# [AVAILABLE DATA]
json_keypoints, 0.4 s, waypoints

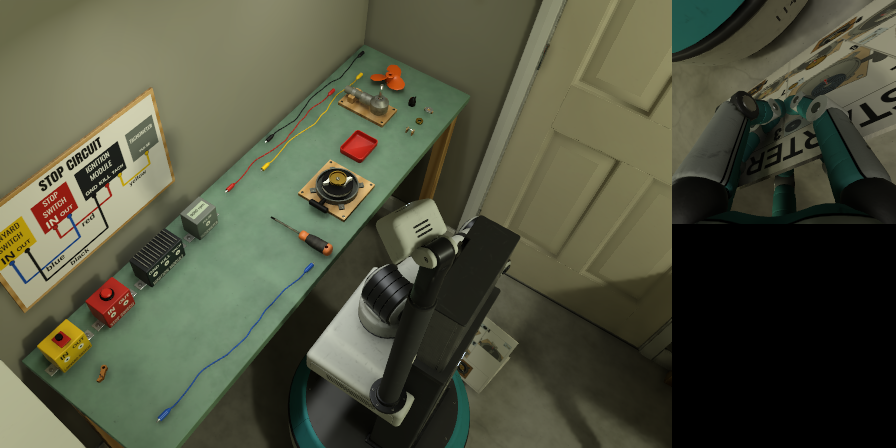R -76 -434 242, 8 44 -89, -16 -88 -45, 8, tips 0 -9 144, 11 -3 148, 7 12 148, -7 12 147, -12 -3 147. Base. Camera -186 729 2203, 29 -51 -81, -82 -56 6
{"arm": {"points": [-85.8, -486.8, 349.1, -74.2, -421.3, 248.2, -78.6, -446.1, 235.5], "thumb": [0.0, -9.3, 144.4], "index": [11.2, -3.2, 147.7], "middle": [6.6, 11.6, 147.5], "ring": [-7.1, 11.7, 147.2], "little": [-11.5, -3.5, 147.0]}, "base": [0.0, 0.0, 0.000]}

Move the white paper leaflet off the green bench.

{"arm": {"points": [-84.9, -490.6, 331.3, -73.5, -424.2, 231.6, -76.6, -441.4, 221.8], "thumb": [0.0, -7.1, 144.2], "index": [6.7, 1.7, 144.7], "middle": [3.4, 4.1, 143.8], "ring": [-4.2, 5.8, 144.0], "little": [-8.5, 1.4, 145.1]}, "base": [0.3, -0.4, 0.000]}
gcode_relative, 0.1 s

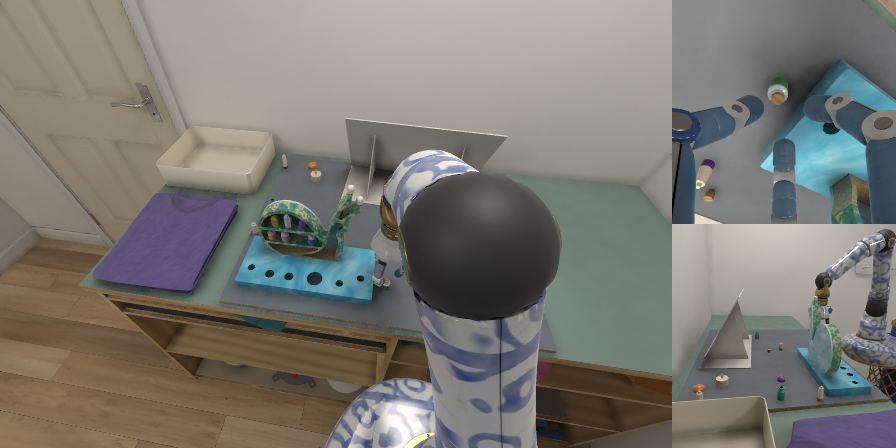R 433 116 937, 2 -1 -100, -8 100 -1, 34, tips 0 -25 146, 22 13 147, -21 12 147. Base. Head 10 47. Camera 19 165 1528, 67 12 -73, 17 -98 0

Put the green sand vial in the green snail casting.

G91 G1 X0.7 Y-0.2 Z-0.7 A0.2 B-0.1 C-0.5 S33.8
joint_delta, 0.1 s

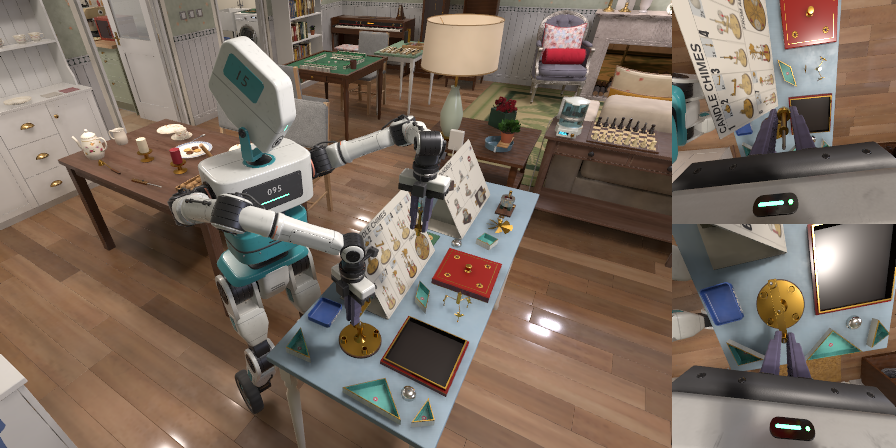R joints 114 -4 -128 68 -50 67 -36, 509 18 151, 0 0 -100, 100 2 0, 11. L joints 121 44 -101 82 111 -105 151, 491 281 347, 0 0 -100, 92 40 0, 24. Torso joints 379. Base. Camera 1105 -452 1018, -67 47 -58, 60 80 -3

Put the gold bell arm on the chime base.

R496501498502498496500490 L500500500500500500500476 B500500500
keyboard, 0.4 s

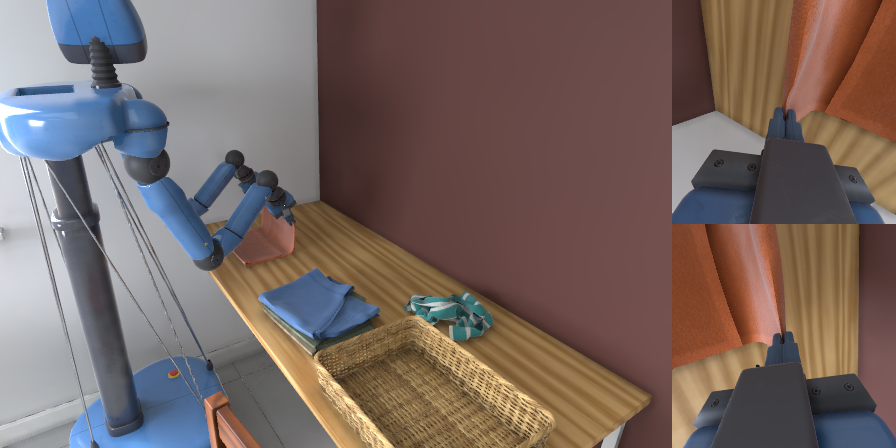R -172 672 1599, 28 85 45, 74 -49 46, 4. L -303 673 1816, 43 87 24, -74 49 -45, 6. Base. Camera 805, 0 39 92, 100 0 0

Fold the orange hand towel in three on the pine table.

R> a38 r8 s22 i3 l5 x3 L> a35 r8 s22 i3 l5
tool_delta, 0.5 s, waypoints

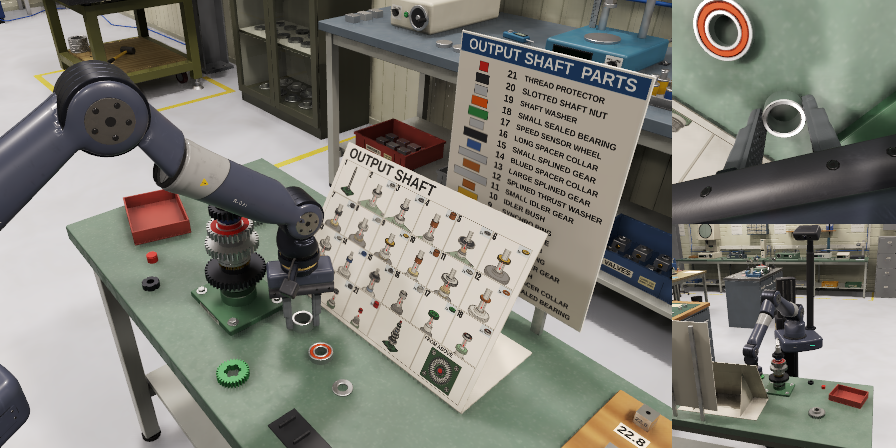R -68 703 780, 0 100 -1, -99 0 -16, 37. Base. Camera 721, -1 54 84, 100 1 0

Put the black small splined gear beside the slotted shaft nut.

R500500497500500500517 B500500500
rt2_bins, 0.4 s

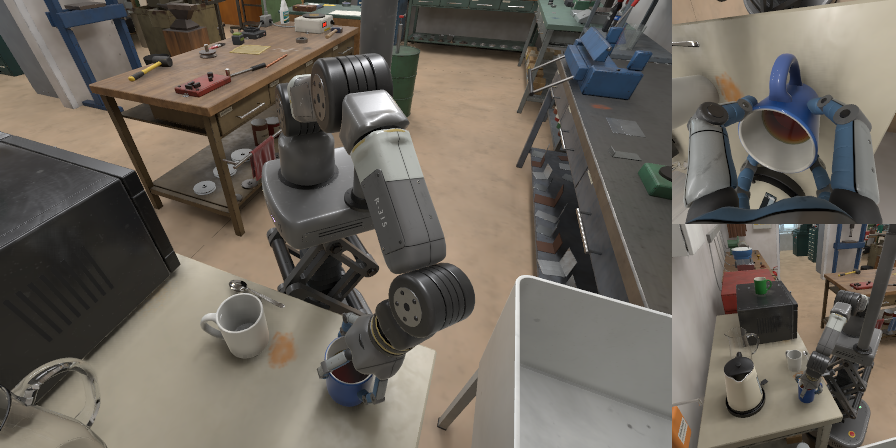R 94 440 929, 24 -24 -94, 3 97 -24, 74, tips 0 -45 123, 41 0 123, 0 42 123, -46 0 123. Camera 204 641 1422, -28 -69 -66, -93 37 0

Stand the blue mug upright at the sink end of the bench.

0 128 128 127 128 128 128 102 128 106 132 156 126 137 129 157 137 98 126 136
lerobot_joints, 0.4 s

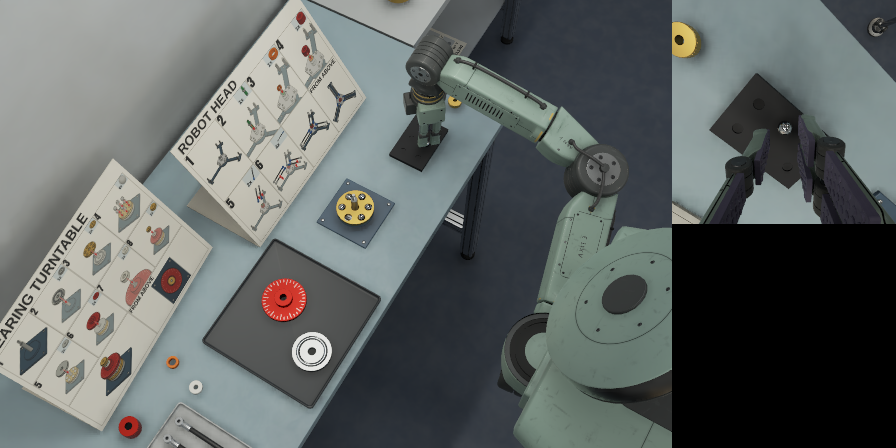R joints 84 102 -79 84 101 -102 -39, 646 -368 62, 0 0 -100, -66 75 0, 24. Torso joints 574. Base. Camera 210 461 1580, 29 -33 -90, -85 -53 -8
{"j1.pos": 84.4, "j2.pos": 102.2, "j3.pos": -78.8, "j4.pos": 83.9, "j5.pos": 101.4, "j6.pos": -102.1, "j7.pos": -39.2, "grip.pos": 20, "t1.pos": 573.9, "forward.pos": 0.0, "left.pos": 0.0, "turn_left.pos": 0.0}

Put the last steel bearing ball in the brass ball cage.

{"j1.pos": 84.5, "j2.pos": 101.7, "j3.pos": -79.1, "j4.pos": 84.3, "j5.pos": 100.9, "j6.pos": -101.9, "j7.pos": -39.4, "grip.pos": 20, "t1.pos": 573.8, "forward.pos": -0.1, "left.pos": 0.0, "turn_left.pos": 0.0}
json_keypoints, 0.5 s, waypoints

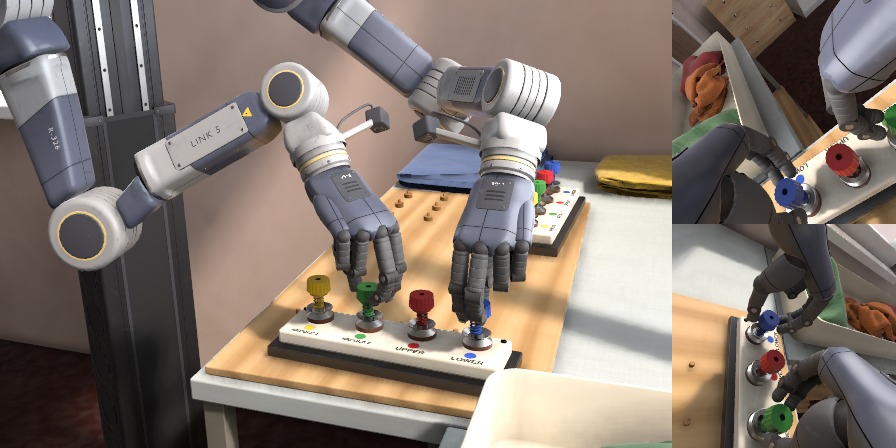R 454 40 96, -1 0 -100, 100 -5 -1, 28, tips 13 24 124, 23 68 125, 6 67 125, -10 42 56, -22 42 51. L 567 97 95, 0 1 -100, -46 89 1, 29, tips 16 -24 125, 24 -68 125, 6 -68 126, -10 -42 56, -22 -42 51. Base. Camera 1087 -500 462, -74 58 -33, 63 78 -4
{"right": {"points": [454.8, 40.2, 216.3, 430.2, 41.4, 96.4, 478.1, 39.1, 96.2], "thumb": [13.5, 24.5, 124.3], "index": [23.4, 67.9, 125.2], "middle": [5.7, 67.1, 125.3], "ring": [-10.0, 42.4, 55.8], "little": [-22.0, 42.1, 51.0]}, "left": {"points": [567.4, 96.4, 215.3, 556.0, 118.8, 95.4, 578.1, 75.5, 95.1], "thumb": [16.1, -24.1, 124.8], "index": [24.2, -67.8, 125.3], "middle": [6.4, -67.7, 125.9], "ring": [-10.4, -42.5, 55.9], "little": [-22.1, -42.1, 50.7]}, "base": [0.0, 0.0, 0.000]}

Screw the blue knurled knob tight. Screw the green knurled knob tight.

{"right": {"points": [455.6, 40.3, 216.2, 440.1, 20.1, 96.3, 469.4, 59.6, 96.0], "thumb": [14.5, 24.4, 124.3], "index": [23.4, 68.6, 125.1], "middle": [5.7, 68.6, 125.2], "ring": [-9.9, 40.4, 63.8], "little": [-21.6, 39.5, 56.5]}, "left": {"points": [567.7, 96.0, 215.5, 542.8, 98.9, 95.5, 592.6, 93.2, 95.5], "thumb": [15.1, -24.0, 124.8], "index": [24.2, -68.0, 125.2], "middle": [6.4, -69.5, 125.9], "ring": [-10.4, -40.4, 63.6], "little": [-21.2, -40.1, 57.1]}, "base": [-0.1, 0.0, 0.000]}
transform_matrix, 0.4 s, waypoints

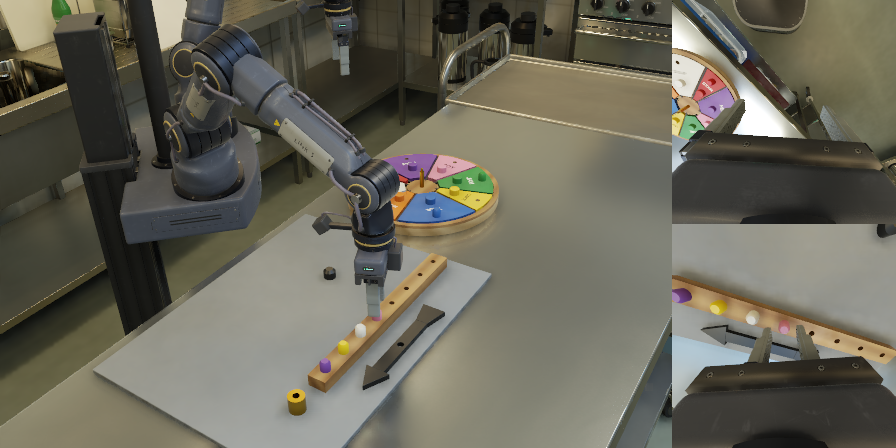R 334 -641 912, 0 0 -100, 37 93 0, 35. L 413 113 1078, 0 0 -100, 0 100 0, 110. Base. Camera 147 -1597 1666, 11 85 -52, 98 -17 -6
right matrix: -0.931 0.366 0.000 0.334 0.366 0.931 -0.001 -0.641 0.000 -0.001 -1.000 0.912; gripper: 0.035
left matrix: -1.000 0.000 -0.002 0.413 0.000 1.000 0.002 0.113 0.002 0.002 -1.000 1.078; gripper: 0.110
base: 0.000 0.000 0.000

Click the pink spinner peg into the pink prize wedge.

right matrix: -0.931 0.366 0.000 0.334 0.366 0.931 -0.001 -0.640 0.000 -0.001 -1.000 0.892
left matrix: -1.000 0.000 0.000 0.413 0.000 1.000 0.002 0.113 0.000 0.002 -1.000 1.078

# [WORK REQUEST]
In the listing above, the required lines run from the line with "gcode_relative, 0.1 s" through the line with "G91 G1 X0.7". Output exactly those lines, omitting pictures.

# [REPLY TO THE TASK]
gcode_relative, 0.1 s

R 433 116 937, 2 -1 -100, -8 100 -1, 34, tips 0 -25 146, 22 13 147, -21 12 147. Base. Head 10 47. Camera 19 165 1528, 67 12 -73, 17 -98 0

Put the green sand vial in the green snail casting.

G91 G1 X0.7 Y-0.2 Z-0.7 A0.2 B-0.1 C-0.5 S33.8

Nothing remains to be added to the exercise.